Irish Life has invested in a business intelligence tool for managers to create interactive graphical data about its financial products.

The rollout is part of the pensions and life assurance provider’s company-wide business intelligence strategy. The first apps went live last October and Irish Life will use the BI tool to improve sales and customer service management and increase business retention.

The deal covered the purchase of the tool from BI vendor Tableau Software and implementation services from MXI Ireland, which worked with the Irish Life development team to deliver the new platform and initial wave of applications to 300 senior staff at the firm, including business executives, account managers and the CEO.

Paul Egan, business intelligence IT manager at Irish Life, told Siliconrepublic.com that the company had been using older BI technology before turning to Tableau Software.

“Historically, a lot of the tools were only IT tools and only IT people could use them, but we could never keep up with the appetite the business had for this,” Egan said. After evaluating its existing software and offerings from other major BI vendors, Irish Life sought detailed advice from consultants Gartner before making its choice, and Tableau Software won out for ease of use and cost effectiveness.

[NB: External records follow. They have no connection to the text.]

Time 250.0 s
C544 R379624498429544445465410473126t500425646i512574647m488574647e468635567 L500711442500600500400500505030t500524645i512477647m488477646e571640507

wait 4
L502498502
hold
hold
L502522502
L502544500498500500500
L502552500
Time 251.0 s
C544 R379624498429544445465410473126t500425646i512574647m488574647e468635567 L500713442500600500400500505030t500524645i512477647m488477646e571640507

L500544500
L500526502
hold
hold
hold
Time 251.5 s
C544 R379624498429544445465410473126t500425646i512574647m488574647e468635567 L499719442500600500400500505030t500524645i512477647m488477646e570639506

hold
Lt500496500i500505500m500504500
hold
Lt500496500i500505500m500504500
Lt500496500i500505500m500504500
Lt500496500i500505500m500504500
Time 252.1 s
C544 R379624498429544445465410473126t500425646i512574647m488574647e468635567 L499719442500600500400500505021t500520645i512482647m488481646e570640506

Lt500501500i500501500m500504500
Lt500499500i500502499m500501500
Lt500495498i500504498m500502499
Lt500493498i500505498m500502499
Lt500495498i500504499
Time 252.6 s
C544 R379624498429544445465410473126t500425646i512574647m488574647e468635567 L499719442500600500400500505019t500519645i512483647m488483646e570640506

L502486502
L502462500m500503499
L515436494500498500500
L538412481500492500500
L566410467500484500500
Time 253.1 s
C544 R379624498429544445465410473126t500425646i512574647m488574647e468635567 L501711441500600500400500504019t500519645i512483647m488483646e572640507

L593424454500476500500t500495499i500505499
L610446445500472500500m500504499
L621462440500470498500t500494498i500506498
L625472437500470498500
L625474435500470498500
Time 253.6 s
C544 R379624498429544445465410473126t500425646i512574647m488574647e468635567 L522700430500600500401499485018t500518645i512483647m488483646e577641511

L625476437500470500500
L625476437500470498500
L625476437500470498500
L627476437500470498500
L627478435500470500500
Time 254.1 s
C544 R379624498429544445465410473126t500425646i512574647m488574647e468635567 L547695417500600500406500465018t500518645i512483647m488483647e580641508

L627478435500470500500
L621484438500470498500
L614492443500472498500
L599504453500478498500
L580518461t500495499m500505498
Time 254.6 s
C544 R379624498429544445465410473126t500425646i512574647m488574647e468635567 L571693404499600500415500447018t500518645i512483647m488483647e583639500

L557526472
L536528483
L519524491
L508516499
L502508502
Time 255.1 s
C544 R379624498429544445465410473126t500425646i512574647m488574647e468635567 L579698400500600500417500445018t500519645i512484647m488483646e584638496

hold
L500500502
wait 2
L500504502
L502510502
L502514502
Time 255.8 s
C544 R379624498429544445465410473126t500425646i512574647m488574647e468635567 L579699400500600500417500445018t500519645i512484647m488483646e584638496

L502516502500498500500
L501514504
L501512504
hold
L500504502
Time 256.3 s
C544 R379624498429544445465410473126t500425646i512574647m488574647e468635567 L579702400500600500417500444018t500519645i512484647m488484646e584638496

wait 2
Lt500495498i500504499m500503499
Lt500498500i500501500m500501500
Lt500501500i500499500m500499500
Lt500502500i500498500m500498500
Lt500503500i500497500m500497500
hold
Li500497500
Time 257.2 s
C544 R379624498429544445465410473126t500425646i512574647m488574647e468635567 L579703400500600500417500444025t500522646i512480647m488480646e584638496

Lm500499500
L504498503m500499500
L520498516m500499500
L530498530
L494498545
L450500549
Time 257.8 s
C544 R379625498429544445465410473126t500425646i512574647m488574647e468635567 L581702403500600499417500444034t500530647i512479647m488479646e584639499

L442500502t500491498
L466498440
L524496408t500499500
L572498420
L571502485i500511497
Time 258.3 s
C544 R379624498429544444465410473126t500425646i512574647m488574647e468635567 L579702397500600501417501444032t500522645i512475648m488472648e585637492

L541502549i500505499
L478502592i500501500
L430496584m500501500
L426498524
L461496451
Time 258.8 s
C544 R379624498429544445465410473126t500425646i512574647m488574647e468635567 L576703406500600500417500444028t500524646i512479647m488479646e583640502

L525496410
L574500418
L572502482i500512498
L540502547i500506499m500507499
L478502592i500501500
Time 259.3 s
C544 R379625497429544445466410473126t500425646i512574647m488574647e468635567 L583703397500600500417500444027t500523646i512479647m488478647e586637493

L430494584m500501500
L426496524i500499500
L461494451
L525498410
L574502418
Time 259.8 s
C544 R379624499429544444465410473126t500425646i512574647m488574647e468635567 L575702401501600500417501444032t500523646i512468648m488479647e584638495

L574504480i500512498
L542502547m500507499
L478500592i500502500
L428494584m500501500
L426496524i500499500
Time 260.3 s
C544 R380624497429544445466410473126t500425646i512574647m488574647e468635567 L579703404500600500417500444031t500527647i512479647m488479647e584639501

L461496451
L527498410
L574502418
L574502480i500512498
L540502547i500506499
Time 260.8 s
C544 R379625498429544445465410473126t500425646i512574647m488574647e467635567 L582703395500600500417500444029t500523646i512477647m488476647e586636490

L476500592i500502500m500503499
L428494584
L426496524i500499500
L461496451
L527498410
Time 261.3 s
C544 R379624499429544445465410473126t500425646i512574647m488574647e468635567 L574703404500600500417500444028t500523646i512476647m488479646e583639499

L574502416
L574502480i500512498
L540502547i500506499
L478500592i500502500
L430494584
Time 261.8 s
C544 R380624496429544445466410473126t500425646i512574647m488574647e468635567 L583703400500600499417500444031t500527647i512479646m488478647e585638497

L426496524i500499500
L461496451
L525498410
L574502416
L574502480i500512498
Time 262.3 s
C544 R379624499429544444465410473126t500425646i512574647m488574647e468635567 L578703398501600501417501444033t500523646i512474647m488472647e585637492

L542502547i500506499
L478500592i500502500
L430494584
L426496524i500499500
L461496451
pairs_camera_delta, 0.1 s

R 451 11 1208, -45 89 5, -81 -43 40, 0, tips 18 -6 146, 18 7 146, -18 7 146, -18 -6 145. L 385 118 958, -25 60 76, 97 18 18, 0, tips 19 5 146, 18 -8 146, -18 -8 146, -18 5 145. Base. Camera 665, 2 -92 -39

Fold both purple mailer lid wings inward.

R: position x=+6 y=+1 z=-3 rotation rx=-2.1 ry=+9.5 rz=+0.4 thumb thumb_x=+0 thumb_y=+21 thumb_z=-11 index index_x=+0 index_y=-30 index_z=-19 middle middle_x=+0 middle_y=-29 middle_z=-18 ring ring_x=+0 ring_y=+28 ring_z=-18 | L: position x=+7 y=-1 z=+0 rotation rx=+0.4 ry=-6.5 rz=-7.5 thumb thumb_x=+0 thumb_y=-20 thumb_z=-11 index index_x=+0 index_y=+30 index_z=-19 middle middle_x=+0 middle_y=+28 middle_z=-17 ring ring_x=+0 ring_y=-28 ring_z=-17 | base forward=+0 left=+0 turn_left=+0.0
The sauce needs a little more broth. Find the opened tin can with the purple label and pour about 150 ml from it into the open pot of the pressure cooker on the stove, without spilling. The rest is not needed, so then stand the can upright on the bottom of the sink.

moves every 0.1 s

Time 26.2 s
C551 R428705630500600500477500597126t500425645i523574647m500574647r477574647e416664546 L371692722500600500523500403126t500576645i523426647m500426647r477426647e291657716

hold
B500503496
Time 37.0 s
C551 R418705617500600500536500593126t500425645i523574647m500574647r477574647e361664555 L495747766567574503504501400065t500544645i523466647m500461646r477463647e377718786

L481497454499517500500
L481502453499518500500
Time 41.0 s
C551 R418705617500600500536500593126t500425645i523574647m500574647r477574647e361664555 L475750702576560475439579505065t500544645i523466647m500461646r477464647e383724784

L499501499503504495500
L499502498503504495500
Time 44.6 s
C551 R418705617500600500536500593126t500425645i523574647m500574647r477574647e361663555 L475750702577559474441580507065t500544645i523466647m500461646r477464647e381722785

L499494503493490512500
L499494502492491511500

The tool can grab data from the close of the previous business day and present it in a visual and graphical manner. Egan said Tableau’s strength is in allowing non-IT professionals to build their own dashboards which can then be published on the internet or distributed on mobile devices running Android or iOS.

“Anyone can give you a database but getting insights out of that data is where the market is going. Business power users can look at all of the data enabled for consumption by Tableau, and the actuaries and accountants can use that,” he said.

“Managers can come up with their own dashboards based on the numbers they know they need. There’s less work for IT in the front end: IT now only have to worry about the data warehouse, which is where we can add value. We don’t have to worry about the visuals as much,” added Egan.

Irish Life will use the information extracted from its data warehouse to monitor a range of different aspects of business performance, such as sales margins, costs, the value of new business and head count to maximise efficiencies wherever possible.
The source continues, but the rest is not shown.